This section is presented as a lecture. A video link will be added after the course.

Below we have a brief summary:

Why pipelines ?

Pipelines help automate a series of tasks, allowing better handling, consistency and traceability.

They are useful when running each step manually would be arduous.

Nextflow

drawing

Nextflow is primarily a language, that helps you scaffold a series of tasks into a modern reproducible workflow/pipeline. It provides a way to automate program downloads (using containers), passing of data through a pipeline (with its data flow programming model) and is modular which allows reuse of modules across any pipeline.

Check out the documentation here

Not only this, Nextflow has lots of other features that make it really useful:

Runtime: Has simple ways to run the pipelines across different infrastructure (on HPC, locally, AWS, etc.)
Version Control: Is integrated with Github and other version control software, for transparent coding and tracebility.
Unit testing: Has a way to test each module using nf-test unit testing, to help ensure all constituent parts don't fail
Community: It is a huge and diverse community all commited to build reproducible, effective and automated data pipelines (nf-core.io)

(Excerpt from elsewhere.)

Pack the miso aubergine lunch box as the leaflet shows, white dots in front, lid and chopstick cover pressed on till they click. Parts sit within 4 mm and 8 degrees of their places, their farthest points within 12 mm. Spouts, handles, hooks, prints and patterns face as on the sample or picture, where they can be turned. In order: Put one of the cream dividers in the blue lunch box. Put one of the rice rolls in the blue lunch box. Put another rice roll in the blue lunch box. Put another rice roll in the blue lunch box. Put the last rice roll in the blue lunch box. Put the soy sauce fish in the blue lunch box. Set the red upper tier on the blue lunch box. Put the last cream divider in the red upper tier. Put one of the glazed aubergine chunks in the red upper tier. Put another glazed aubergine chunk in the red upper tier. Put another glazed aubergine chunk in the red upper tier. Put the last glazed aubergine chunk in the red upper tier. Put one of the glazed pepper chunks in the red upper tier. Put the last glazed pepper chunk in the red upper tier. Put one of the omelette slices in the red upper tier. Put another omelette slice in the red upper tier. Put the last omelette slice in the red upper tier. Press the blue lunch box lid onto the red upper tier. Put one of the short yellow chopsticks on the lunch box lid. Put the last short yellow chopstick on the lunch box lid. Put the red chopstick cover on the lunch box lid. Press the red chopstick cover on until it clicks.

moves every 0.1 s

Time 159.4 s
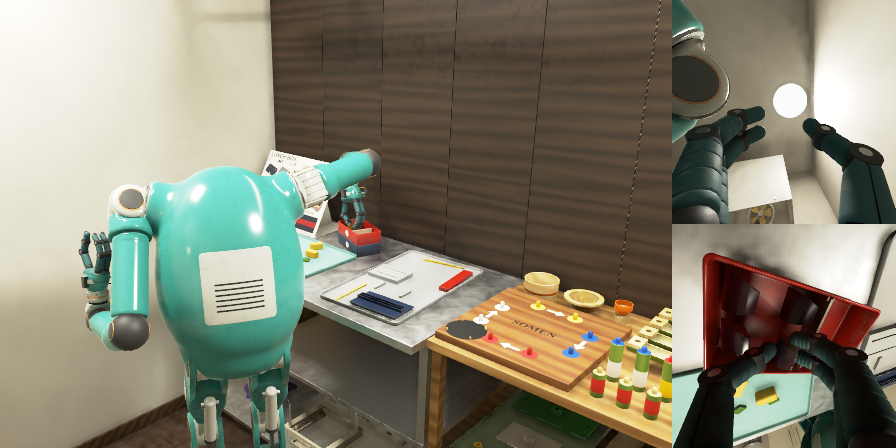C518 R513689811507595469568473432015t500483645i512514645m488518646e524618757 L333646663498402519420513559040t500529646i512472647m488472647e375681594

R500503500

To learn more about Nextflow, there is excellent training material at https://training.nextflow.io/

Nextflow basic structure

Nextflow has a consistent structure that is built up of two main concepts:

Processes: a particular job/script/program (1 or multiple) that can have its own inputs/output and a script block. The building blocks of Nextflow, which can be seen as a module.

and

Channels: which carry the data from input or to output and also pass data between processes. Here, processes expect data to be in channels, so that Nextflow knows how to handle each data type.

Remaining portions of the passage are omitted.